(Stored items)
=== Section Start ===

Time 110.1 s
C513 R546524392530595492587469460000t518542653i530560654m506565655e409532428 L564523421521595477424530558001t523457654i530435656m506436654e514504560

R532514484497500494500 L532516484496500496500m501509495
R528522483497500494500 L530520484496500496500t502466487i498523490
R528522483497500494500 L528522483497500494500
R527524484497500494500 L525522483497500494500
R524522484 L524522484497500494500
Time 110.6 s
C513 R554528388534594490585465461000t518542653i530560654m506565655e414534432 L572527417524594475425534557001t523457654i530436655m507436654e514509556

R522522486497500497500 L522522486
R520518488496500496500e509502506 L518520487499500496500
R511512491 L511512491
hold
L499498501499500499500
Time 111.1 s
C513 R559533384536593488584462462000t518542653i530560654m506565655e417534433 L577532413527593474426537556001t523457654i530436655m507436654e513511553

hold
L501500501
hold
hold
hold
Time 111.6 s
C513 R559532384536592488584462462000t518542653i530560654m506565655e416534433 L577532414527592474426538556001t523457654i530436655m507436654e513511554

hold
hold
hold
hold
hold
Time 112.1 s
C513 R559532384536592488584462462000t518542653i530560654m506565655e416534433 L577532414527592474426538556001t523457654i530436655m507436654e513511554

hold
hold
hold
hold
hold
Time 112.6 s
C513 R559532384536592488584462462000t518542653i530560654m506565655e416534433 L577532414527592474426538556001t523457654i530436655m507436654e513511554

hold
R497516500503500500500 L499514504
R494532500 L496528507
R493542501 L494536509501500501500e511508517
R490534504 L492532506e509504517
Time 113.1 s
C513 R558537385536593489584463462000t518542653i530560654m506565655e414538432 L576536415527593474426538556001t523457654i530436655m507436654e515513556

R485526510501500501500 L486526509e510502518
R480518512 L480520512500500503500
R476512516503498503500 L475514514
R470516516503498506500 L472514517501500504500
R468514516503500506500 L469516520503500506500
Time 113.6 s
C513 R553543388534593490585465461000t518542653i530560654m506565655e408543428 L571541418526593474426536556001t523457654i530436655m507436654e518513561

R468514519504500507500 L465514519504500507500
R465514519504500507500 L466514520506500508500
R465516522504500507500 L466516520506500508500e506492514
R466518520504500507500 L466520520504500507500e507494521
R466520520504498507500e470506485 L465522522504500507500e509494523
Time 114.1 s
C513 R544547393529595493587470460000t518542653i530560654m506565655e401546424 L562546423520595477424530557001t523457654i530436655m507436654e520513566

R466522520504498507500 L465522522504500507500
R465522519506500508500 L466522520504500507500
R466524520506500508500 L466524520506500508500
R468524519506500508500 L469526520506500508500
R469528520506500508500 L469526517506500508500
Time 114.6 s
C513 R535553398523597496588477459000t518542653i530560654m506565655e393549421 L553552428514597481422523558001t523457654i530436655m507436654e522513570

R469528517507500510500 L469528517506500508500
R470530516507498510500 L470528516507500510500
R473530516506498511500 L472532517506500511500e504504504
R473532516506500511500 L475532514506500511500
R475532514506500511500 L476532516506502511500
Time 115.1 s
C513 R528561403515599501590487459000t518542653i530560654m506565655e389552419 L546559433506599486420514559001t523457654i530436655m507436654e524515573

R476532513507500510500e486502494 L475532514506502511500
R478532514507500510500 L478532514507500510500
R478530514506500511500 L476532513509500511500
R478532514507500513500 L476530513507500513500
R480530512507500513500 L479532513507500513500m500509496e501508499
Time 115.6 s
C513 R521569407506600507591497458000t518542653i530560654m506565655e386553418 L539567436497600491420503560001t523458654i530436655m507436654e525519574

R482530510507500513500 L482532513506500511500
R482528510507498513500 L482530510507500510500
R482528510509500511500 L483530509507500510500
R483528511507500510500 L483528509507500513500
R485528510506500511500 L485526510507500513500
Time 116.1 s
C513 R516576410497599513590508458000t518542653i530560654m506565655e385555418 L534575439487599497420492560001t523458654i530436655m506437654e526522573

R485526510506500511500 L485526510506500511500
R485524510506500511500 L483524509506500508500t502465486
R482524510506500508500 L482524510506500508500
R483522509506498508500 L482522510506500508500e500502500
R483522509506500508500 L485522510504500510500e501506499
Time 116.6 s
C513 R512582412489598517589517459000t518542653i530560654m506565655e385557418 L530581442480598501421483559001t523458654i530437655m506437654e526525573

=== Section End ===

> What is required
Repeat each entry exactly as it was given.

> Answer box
Time 110.1 s
C513 R546524392530595492587469460000t518542653i530560654m506565655e409532428 L564523421521595477424530558001t523457654i530435656m506436654e514504560

R532514484497500494500 L532516484496500496500m501509495
R528522483497500494500 L530520484496500496500t502466487i498523490
R528522483497500494500 L528522483497500494500
R527524484497500494500 L525522483497500494500
R524522484 L524522484497500494500
Time 110.6 s
C513 R554528388534594490585465461000t518542653i530560654m506565655e414534432 L572527417524594475425534557001t523457654i530436655m507436654e514509556

R522522486497500497500 L522522486
R520518488496500496500e509502506 L518520487499500496500
R511512491 L511512491
hold
L499498501499500499500
Time 111.1 s
C513 R559533384536593488584462462000t518542653i530560654m506565655e417534433 L577532413527593474426537556001t523457654i530436655m507436654e513511553

hold
L501500501
hold
hold
hold
Time 111.6 s
C513 R559532384536592488584462462000t518542653i530560654m506565655e416534433 L577532414527592474426538556001t523457654i530436655m507436654e513511554

hold
hold
hold
hold
hold
Time 112.1 s
C513 R559532384536592488584462462000t518542653i530560654m506565655e416534433 L577532414527592474426538556001t523457654i530436655m507436654e513511554

hold
hold
hold
hold
hold
Time 112.6 s
C513 R559532384536592488584462462000t518542653i530560654m506565655e416534433 L577532414527592474426538556001t523457654i530436655m507436654e513511554

hold
R497516500503500500500 L499514504
R494532500 L496528507
R493542501 L494536509501500501500e511508517
R490534504 L492532506e509504517
Time 113.1 s
C513 R558537385536593489584463462000t518542653i530560654m506565655e414538432 L576536415527593474426538556001t523457654i530436655m507436654e515513556

R485526510501500501500 L486526509e510502518
R480518512 L480520512500500503500
R476512516503498503500 L475514514
R470516516503498506500 L472514517501500504500
R468514516503500506500 L469516520503500506500
Time 113.6 s
C513 R553543388534593490585465461000t518542653i530560654m506565655e408543428 L571541418526593474426536556001t523457654i530436655m507436654e518513561

R468514519504500507500 L465514519504500507500
R465514519504500507500 L466514520506500508500
R465516522504500507500 L466516520506500508500e506492514
R466518520504500507500 L466520520504500507500e507494521
R466520520504498507500e470506485 L465522522504500507500e509494523
Time 114.1 s
C513 R544547393529595493587470460000t518542653i530560654m506565655e401546424 L562546423520595477424530557001t523457654i530436655m507436654e520513566

R466522520504498507500 L465522522504500507500
R465522519506500508500 L466522520504500507500
R466524520506500508500 L466524520506500508500
R468524519506500508500 L469526520506500508500
R469528520506500508500 L469526517506500508500
Time 114.6 s
C513 R535553398523597496588477459000t518542653i530560654m506565655e393549421 L553552428514597481422523558001t523457654i530436655m507436654e522513570

R469528517507500510500 L469528517506500508500
R470530516507498510500 L470528516507500510500
R473530516506498511500 L472532517506500511500e504504504
R473532516506500511500 L475532514506500511500
R475532514506500511500 L476532516506502511500
Time 115.1 s
C513 R528561403515599501590487459000t518542653i530560654m506565655e389552419 L546559433506599486420514559001t523457654i530436655m507436654e524515573

R476532513507500510500e486502494 L475532514506502511500
R478532514507500510500 L478532514507500510500
R478530514506500511500 L476532513509500511500
R478532514507500513500 L476530513507500513500
R480530512507500513500 L479532513507500513500m500509496e501508499
Time 115.6 s
C513 R521569407506600507591497458000t518542653i530560654m506565655e386553418 L539567436497600491420503560001t523458654i530436655m507436654e525519574

R482530510507500513500 L482532513506500511500
R482528510507498513500 L482530510507500510500
R482528510509500511500 L483530509507500510500
R483528511507500510500 L483528509507500513500
R485528510506500511500 L485526510507500513500
Time 116.1 s
C513 R516576410497599513590508458000t518542653i530560654m506565655e385555418 L534575439487599497420492560001t523458654i530436655m506437654e526522573

R485526510506500511500 L485526510506500511500
R485524510506500511500 L483524509506500508500t502465486
R482524510506500508500 L482524510506500508500
R483522509506498508500 L482522510506500508500e500502500
R483522509506500508500 L485522510504500510500e501506499
Time 116.6 s
C513 R512582412489598517589517459000t518542653i530560654m506565655e385557418 L530581442480598501421483559001t523458654i530437655m506437654e526525573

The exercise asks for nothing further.